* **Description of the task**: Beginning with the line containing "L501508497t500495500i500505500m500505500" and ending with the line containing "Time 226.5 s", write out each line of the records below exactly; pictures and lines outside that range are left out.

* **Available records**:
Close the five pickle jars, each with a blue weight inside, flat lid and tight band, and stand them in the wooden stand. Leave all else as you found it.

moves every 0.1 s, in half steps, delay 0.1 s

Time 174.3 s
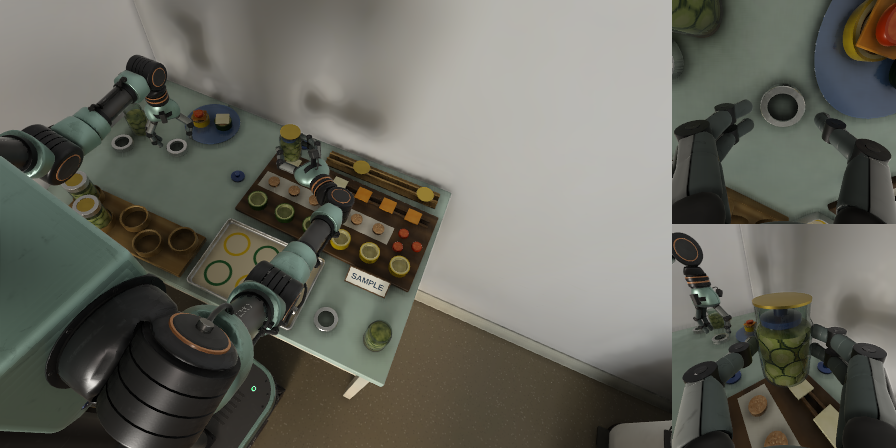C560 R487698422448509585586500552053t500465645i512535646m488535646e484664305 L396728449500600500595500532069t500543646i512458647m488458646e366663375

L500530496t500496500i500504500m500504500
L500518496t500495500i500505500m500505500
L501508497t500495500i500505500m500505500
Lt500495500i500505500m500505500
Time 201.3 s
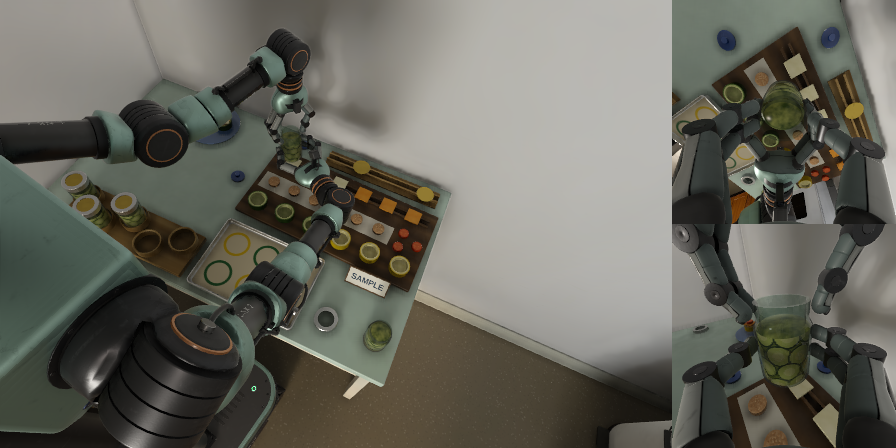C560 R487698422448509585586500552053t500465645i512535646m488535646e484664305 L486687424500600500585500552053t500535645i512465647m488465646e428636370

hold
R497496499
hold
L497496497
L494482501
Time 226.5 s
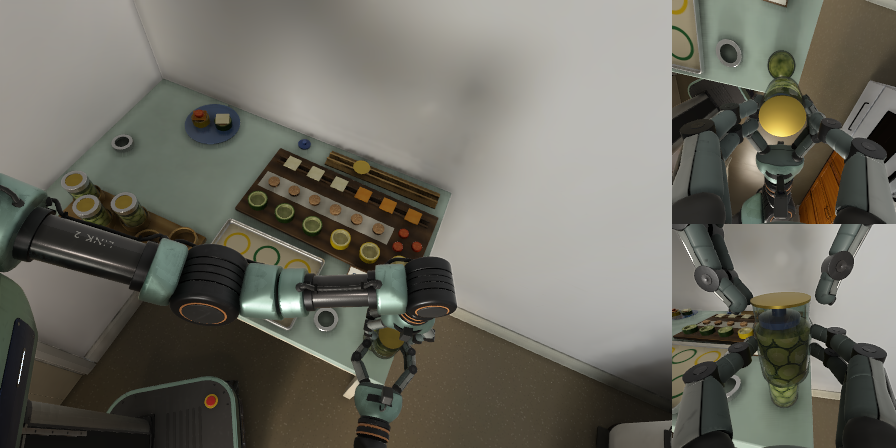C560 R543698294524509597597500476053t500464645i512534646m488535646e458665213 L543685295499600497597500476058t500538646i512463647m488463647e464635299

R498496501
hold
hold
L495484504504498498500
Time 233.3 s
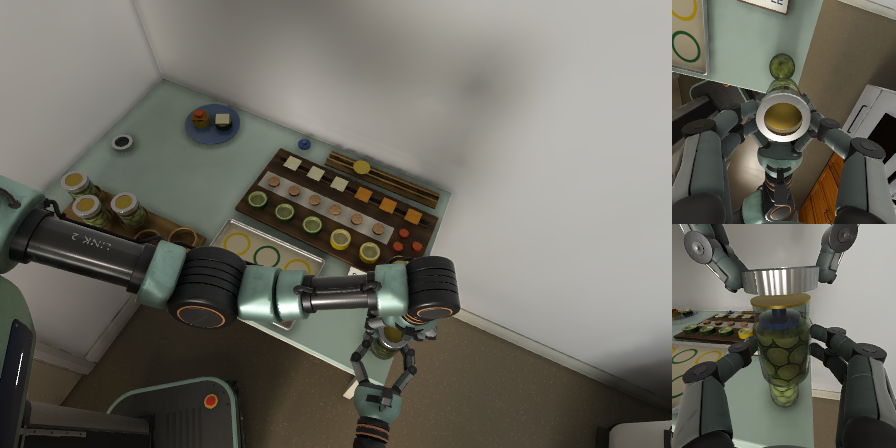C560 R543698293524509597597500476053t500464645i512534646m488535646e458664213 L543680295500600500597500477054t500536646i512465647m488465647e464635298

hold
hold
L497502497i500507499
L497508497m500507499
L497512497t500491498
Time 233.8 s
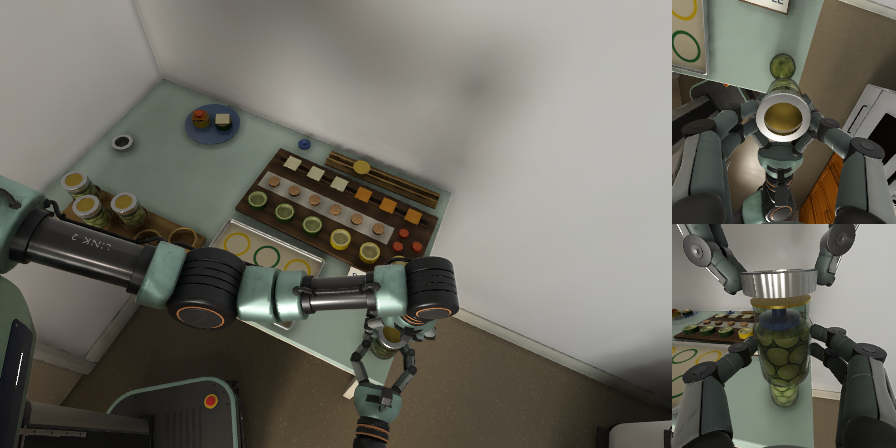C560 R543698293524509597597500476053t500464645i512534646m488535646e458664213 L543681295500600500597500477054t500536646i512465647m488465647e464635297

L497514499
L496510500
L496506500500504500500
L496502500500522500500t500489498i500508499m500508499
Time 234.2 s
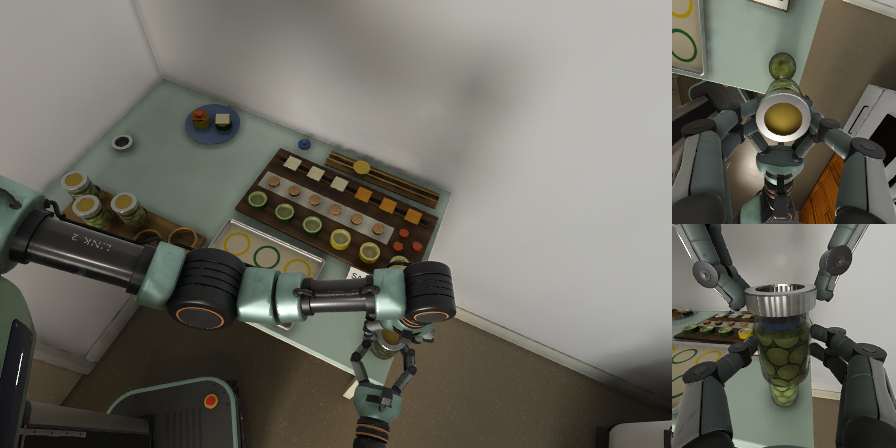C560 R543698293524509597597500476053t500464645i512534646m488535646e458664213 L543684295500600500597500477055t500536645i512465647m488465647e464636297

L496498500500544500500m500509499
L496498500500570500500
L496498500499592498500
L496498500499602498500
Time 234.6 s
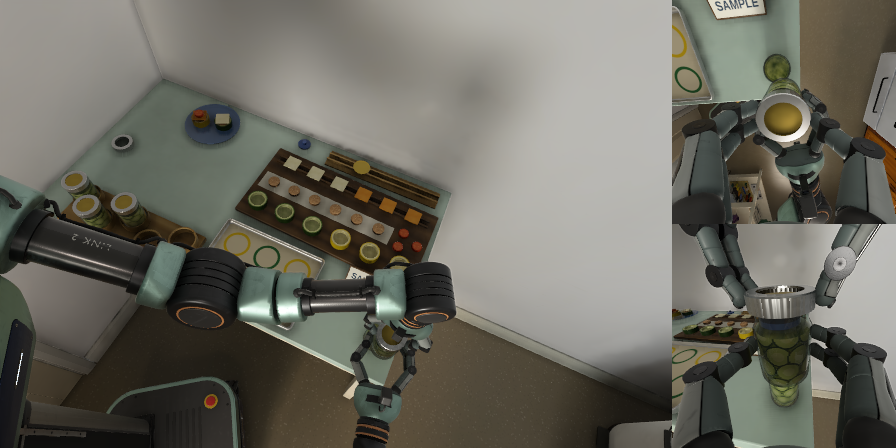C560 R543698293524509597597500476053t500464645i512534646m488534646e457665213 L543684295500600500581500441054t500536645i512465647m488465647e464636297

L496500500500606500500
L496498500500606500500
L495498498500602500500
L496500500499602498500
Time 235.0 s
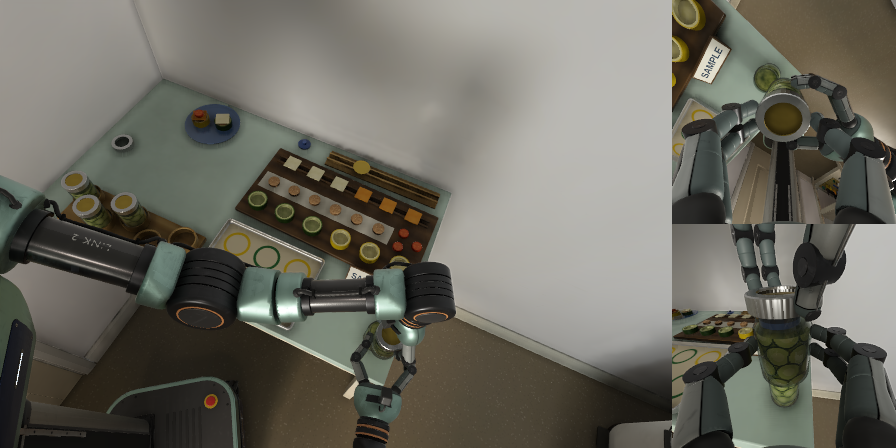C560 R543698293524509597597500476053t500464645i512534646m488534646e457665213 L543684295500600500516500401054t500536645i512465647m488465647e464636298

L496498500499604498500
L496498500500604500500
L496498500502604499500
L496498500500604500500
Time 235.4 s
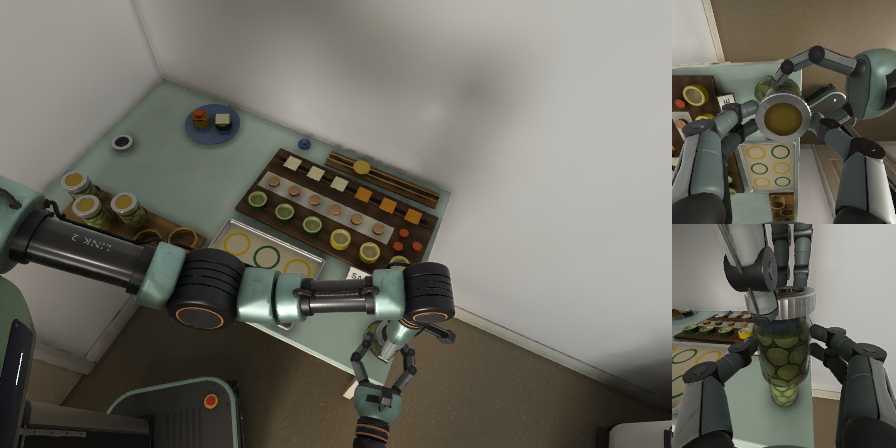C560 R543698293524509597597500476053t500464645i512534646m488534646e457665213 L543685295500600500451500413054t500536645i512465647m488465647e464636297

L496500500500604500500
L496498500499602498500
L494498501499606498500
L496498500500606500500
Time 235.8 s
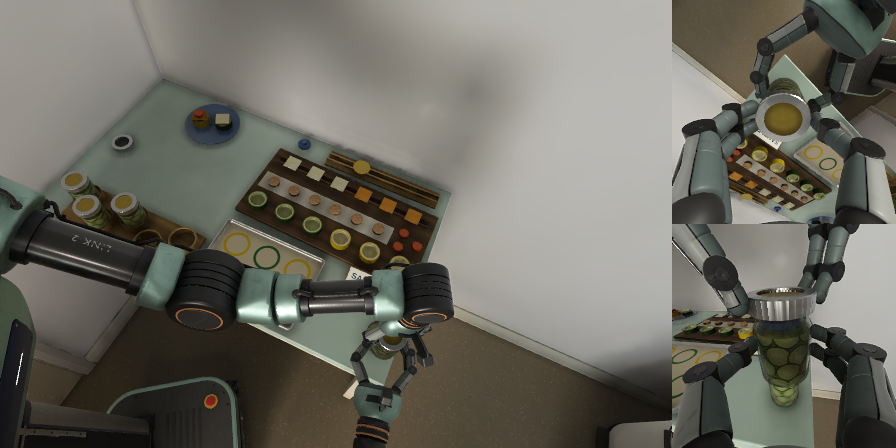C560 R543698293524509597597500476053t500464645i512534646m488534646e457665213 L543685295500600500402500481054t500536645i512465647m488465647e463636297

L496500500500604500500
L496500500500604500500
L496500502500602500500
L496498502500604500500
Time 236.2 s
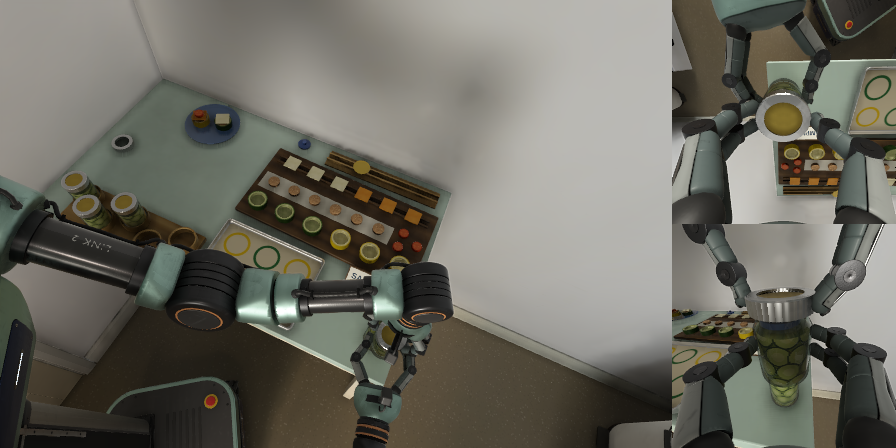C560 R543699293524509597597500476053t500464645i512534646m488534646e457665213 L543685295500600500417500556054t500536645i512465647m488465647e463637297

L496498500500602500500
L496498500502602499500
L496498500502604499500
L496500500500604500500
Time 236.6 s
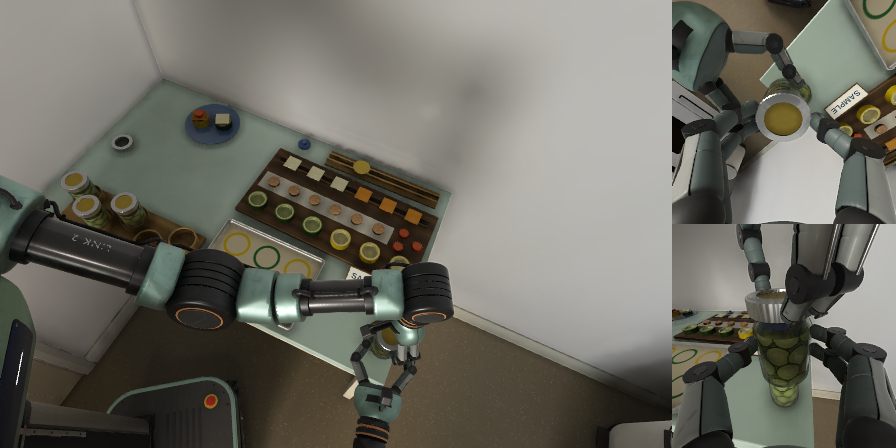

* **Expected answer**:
L501508497t500495500i500505500m500505500
Lt500495500i500505500m500505500
Time 201.3 s
C560 R487698422448509585586500552053t500465645i512535646m488535646e484664305 L486687424500600500585500552053t500535645i512465647m488465646e428636370

hold
R497496499
hold
L497496497
L494482501
Time 226.5 s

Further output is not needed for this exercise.